Multi-cluster warehouses are an Enterprise Edition feature.
Warehouse Usage in Sessions¶
When a session is initiated in Snowflake, the session does not, by default, have a warehouse associated with it. Until a session has a warehouse associated with it, queries cannot be submitted within the session.
Default Warehouse for Users¶
To facilitate querying immediately after a session is initiated, Snowflake supports specifying a default warehouse for each individual user. The default warehouse for a user is used as the warehouse for all sessions initiated by the user.
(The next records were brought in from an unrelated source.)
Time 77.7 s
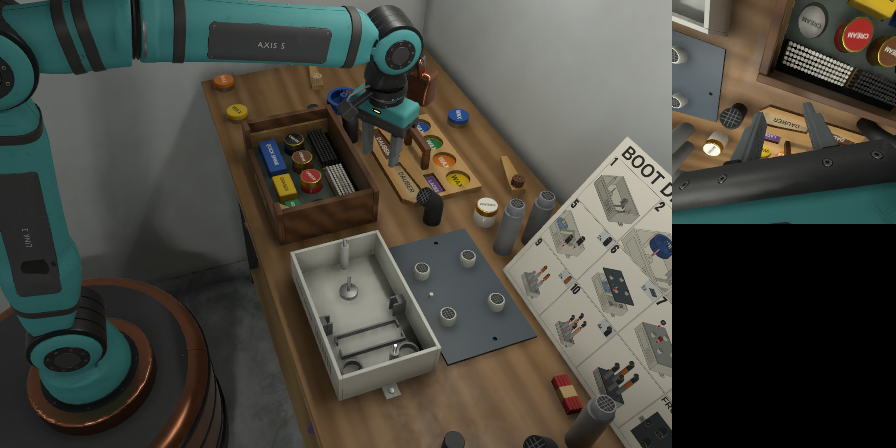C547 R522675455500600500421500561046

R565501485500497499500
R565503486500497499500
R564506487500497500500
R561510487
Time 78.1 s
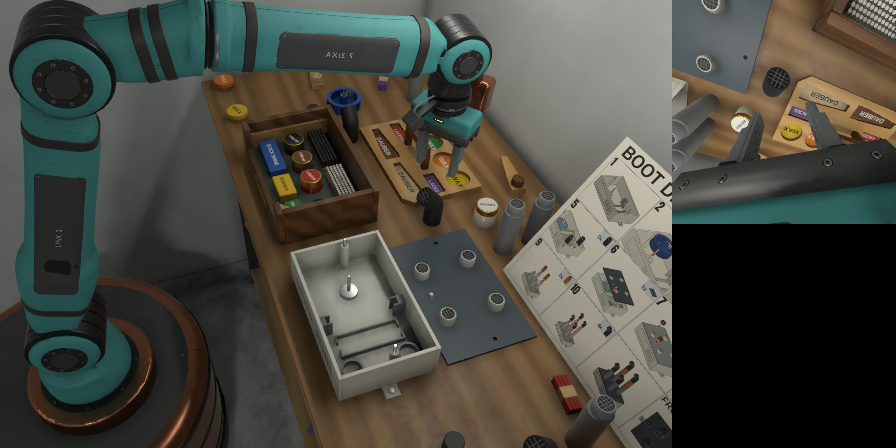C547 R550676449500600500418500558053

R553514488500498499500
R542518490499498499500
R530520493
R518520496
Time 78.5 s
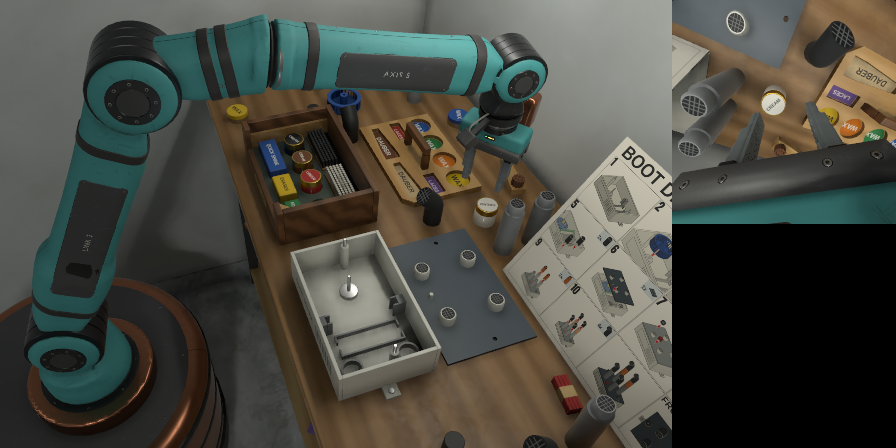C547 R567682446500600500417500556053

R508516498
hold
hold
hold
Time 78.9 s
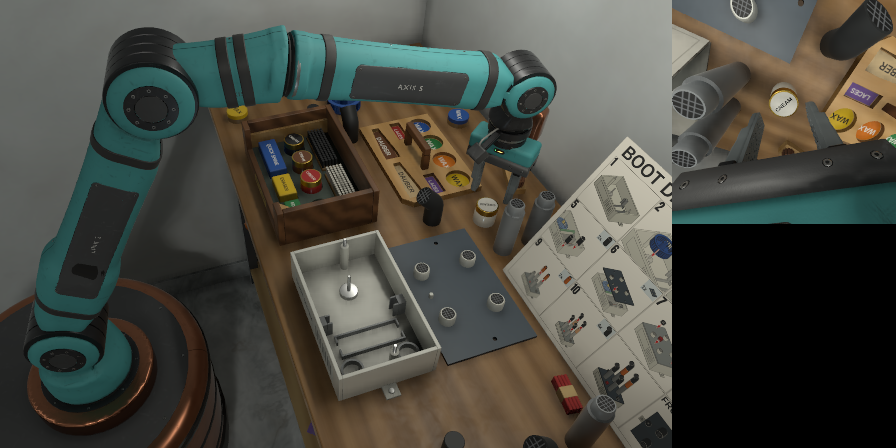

Default Warehouse for Client Utilities/Drivers/Connectors¶
In addition to default warehouses for users, any of the Snowflake clients (SnowSQL, JDBC driver, ODBC driver, Python connector, etc.) can have a default warehouse:
- SnowSQL supports both a configuration file and command line option for specifying a default warehouse.
- The drivers and connectors support specifying a default warehouse as a connection parameter when initiating a session.
For more information, see Connecting to Snowflake.
Precedence for Warehouse Defaults¶
When a user connects to Snowflake and start a session, Snowflake determines the default warehouse for the session in the following order:
Default warehouse for the user,
» overridden by…
Default warehouse in the configuration file for the client utility (SnowSQL, JDBC driver, etc.) used to connect to Snowflake (if the client supports configuration files),
» overridden by…
Default warehouse specified on the client command line or through the driver/connector parameters passed to Snowflake.
In addition, the default warehouse for a session can be changed at any time by executing the USE WAREHOUSE command within the session.